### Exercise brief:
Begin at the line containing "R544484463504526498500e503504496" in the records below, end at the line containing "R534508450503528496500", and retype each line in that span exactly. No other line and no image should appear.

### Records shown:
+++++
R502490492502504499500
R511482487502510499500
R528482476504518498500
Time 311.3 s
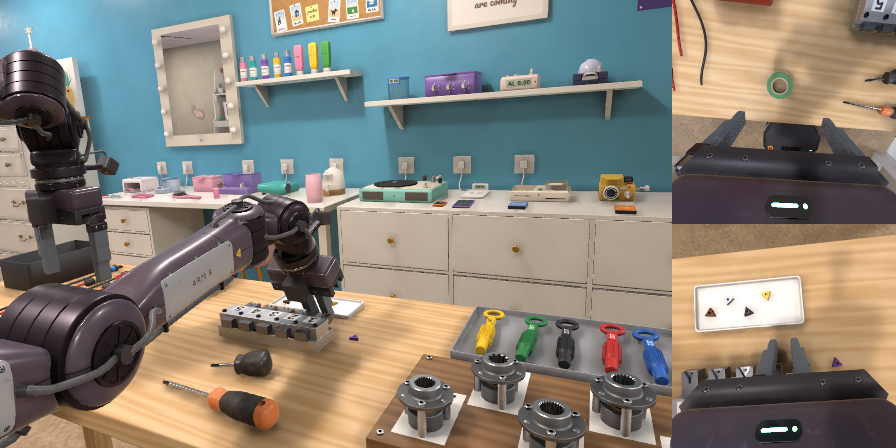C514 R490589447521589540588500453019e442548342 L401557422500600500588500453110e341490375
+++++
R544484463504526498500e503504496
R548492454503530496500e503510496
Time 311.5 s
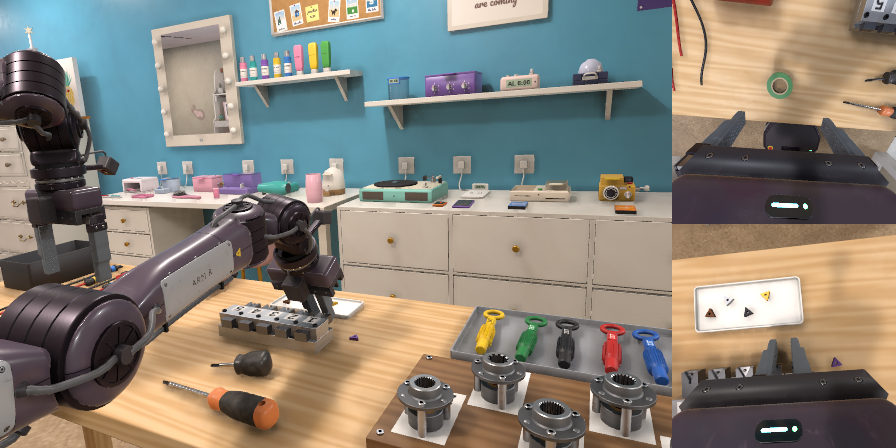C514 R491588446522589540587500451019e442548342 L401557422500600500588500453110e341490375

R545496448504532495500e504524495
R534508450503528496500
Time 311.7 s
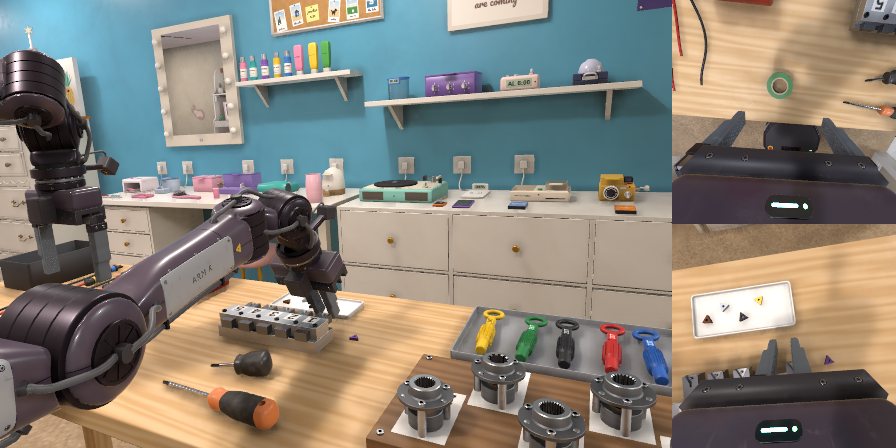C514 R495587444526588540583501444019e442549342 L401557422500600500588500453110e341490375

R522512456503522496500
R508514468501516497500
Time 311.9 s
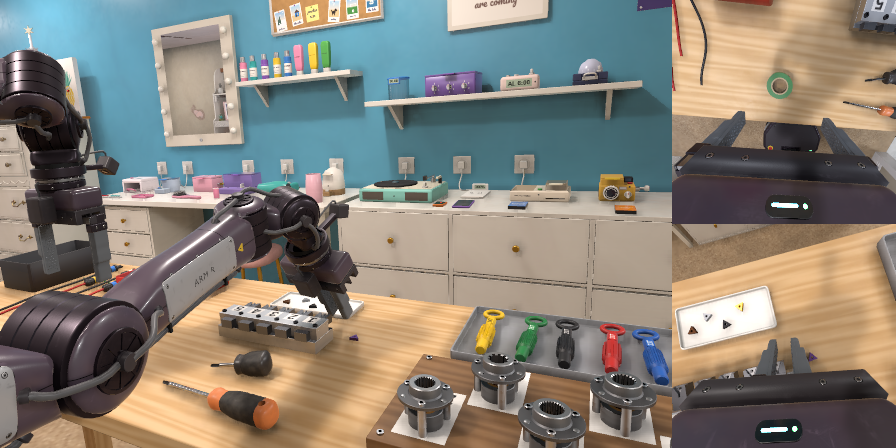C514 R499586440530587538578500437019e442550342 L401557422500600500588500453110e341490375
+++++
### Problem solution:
R544484463504526498500e503504496
R548492454503530496500e503510496
Time 311.5 s
C514 R491588446522589540587500451019e442548342 L401557422500600500588500453110e341490375

R545496448504532495500e504524495
R534508450503528496500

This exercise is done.